The Current Status
Statistical analysis output validation takes time and effort but does not guarantee a high-quality deliverable. Errors are still likely to go uncorrected. When submitting a study to the regulator, the expectation is that the output validation tasks -which are lengthy and expensive timewise – will be done with impeccable accuracy.
The validation work is carried out by the pharmaceutical companies internally or outsourced to a Clinical Research Organization (CRO), or in some cases performed by both organizations.
The FDA reported that in 2020 (during the DIA conference), 21% of all submissions contained inconsistencies and errors. That’s about 1 out of 5 submissions containing errors.
Each submission contains hundreds, even thousands of tables, and the SAS output validation process is nearly always completely manual. This complex process, typically executed by the SAS programmers and biostatisticians, is ill-defined, very time-consuming, and error-prone.

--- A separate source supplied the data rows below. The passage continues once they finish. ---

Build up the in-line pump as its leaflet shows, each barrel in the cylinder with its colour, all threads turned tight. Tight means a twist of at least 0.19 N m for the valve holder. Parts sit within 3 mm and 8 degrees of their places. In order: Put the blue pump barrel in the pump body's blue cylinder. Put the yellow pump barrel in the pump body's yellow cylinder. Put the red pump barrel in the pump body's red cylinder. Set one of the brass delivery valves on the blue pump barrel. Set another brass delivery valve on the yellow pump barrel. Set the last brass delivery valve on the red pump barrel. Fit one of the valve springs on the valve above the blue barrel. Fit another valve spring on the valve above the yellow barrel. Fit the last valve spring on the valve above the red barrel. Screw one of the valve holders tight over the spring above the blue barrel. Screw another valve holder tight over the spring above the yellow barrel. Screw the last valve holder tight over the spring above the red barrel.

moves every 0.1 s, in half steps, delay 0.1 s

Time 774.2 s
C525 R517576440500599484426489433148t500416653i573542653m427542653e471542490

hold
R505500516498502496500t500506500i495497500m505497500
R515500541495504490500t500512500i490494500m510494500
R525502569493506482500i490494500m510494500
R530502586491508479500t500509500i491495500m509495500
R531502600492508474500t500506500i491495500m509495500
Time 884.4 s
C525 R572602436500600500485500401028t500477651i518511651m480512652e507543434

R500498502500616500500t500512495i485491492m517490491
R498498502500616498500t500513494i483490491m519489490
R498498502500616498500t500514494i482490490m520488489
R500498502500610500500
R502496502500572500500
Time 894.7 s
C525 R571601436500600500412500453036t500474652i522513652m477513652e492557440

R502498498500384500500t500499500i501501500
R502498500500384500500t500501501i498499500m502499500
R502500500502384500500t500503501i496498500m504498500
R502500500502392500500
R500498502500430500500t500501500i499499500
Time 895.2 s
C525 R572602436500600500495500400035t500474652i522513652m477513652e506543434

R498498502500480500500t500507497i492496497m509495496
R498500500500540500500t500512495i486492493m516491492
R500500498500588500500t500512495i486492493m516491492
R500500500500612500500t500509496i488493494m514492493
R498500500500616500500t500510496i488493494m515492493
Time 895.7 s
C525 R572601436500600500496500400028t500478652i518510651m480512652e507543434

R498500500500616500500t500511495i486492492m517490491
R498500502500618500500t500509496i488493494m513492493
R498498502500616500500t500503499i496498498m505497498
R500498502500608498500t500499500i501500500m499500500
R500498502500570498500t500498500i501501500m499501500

In Beaconcure’s case, automating the quality control validation checks does not require pre -standardization of processes. This means that the input of data can be heterogeneous, and the machine will automatically arrange the content as standardized output.
Automating manual processes has multiple benefits. Computers can work twenty-four hours a day, seven days a week, if they are connected to energy and Internet sources.
- Algorithms perform tasks with absolute accuracy, exactly as coded to do.
- The delivery of results is predicted and can be planned in advance (timewise).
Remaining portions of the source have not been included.